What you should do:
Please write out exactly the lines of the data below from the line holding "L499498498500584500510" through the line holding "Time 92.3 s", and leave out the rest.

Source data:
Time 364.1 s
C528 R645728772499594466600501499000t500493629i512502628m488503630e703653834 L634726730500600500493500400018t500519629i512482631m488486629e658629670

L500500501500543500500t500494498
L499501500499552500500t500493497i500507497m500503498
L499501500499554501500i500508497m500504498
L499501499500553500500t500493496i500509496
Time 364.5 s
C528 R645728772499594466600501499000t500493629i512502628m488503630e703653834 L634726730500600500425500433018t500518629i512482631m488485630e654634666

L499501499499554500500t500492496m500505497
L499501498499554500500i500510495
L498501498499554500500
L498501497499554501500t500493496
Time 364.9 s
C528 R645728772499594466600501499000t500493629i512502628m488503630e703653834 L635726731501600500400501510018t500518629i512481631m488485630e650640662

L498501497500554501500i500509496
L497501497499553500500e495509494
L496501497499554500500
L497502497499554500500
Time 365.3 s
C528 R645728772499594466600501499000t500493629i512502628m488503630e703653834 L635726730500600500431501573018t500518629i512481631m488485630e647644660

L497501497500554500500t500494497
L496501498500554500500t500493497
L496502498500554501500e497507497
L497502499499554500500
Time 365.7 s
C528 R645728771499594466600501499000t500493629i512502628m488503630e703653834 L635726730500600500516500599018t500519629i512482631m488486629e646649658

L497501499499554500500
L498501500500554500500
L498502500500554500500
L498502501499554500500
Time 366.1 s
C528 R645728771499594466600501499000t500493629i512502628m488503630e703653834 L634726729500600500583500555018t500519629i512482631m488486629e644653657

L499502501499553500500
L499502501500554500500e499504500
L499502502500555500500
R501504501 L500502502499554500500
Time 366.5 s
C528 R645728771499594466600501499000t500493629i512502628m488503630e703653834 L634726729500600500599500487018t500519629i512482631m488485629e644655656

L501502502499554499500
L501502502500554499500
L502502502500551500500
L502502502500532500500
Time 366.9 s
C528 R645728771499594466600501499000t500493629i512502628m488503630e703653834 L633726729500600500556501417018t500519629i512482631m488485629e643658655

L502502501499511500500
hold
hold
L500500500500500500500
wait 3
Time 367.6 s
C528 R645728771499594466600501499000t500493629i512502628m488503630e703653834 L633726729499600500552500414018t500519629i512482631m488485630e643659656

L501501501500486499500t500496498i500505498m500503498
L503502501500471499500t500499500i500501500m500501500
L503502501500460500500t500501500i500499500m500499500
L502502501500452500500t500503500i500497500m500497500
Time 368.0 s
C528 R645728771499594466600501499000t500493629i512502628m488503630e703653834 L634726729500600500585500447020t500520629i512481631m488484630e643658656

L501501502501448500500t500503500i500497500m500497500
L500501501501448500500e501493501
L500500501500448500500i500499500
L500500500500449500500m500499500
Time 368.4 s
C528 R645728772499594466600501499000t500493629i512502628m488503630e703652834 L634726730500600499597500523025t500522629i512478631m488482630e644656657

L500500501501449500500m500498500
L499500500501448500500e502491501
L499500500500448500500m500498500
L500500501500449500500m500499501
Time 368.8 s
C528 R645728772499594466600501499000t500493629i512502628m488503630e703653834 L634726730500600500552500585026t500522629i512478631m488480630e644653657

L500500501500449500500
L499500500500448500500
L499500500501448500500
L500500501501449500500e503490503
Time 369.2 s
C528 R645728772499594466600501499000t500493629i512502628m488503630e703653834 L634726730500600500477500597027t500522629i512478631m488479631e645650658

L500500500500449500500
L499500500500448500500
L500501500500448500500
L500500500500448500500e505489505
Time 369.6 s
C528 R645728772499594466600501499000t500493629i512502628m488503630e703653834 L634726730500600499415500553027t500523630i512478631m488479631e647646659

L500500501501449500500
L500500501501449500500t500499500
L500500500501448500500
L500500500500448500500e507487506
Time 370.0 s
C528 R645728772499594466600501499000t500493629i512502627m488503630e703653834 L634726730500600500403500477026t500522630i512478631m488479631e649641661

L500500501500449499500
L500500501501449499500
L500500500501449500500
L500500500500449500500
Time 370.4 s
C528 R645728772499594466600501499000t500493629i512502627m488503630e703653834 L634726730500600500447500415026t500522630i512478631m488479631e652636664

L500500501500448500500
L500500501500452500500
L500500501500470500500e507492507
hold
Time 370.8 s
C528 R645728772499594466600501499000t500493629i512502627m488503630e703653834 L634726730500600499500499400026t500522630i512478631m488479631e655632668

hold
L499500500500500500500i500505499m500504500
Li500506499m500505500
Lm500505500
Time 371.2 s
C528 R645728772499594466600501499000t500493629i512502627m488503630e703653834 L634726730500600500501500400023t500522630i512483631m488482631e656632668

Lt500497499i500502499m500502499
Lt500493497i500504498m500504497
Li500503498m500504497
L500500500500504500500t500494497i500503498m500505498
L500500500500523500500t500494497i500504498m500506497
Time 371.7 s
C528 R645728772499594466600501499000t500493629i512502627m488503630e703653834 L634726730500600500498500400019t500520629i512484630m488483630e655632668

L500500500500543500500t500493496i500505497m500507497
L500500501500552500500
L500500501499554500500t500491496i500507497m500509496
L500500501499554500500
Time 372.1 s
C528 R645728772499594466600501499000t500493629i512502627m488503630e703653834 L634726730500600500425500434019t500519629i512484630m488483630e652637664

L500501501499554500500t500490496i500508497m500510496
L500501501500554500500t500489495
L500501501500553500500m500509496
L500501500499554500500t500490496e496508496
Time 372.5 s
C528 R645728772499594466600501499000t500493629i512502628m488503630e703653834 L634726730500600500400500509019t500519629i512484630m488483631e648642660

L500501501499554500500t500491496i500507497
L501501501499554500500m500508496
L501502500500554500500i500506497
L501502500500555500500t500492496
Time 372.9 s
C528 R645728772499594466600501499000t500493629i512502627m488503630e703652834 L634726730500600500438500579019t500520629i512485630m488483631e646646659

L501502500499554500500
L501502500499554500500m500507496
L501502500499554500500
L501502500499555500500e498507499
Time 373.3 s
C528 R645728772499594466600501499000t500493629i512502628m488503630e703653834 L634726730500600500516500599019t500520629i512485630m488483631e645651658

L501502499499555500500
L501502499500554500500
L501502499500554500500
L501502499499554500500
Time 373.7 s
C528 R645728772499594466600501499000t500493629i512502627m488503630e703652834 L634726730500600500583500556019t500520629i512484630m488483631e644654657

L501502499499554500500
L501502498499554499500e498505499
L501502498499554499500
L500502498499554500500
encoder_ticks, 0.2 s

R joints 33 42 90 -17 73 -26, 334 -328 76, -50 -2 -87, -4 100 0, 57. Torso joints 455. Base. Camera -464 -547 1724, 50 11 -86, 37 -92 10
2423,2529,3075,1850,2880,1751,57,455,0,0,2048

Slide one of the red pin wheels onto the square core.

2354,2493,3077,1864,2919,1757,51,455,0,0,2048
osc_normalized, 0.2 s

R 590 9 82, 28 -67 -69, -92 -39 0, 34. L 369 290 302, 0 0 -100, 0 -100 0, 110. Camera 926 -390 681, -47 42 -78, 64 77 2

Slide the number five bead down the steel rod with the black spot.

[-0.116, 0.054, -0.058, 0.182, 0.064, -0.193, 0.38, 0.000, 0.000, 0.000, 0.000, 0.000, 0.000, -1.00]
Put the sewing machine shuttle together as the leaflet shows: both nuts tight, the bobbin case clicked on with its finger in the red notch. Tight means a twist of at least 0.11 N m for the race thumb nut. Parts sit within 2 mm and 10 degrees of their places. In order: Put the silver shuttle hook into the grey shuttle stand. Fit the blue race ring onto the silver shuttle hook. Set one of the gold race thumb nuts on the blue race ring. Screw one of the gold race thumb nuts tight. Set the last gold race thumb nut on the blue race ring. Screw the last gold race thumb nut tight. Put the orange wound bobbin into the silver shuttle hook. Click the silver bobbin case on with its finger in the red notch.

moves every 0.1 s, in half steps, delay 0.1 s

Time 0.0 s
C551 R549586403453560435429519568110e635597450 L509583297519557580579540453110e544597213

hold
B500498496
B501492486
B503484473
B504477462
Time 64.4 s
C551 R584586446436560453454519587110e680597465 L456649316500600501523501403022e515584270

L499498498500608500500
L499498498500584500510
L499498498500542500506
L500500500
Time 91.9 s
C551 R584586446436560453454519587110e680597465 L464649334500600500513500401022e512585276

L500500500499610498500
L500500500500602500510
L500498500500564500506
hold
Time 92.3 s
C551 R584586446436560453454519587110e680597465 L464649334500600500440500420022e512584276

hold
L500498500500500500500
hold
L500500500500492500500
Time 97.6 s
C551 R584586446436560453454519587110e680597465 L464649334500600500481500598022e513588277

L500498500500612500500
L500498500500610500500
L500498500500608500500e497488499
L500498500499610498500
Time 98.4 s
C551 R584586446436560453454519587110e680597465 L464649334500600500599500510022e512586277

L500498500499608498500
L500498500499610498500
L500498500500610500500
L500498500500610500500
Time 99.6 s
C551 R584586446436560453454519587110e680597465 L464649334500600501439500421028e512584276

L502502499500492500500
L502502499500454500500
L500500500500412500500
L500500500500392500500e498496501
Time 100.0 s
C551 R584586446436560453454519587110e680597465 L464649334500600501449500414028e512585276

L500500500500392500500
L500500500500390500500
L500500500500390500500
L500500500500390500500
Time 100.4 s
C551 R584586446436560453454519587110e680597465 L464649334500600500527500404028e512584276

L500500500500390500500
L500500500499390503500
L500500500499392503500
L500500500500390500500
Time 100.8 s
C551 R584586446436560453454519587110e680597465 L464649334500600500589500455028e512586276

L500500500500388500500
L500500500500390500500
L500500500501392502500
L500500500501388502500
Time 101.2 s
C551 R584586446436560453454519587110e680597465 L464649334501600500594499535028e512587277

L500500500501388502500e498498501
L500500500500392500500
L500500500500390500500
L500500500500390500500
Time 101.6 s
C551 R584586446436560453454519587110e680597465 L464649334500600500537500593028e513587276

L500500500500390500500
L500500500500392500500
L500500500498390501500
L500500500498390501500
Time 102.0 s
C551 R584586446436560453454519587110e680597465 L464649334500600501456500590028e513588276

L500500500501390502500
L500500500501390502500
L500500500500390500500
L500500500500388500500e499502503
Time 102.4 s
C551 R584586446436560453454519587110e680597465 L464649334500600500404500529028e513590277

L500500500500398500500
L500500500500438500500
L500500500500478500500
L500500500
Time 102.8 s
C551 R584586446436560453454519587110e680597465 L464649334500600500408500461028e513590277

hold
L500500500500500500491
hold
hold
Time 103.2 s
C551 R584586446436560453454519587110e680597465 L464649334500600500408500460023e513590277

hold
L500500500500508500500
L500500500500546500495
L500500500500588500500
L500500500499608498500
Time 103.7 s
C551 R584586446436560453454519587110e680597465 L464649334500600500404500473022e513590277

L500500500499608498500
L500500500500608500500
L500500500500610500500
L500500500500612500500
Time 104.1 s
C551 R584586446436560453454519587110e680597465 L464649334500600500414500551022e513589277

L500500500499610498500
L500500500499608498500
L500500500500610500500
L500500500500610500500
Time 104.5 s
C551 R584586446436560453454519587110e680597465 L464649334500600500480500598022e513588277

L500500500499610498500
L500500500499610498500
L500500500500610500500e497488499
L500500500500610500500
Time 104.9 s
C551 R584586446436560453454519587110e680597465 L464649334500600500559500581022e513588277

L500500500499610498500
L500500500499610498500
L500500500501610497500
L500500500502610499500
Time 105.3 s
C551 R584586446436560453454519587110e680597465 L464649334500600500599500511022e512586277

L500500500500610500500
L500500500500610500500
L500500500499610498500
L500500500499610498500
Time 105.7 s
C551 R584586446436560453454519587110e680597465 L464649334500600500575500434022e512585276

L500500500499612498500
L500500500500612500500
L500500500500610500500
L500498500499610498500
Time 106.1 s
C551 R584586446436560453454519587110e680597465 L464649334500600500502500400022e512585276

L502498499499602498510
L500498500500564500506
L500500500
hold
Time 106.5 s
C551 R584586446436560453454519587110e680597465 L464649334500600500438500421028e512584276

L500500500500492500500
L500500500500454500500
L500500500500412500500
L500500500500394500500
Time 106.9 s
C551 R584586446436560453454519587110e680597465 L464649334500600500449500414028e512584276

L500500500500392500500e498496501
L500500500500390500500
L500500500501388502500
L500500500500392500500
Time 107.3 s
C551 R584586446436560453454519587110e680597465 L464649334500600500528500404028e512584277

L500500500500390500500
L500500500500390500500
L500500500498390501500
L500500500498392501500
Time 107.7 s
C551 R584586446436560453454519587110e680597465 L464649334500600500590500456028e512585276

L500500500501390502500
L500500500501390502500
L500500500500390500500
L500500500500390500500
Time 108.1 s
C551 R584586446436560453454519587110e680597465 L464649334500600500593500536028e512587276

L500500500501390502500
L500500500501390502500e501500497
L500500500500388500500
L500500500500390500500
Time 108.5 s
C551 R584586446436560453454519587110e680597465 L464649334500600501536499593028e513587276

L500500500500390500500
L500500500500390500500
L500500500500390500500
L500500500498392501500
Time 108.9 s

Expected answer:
L499498498500584500510
L499498498500542500506
L500500500
Time 91.9 s
C551 R584586446436560453454519587110e680597465 L464649334500600500513500401022e512585276

L500500500499610498500
L500500500500602500510
L500498500500564500506
hold
Time 92.3 s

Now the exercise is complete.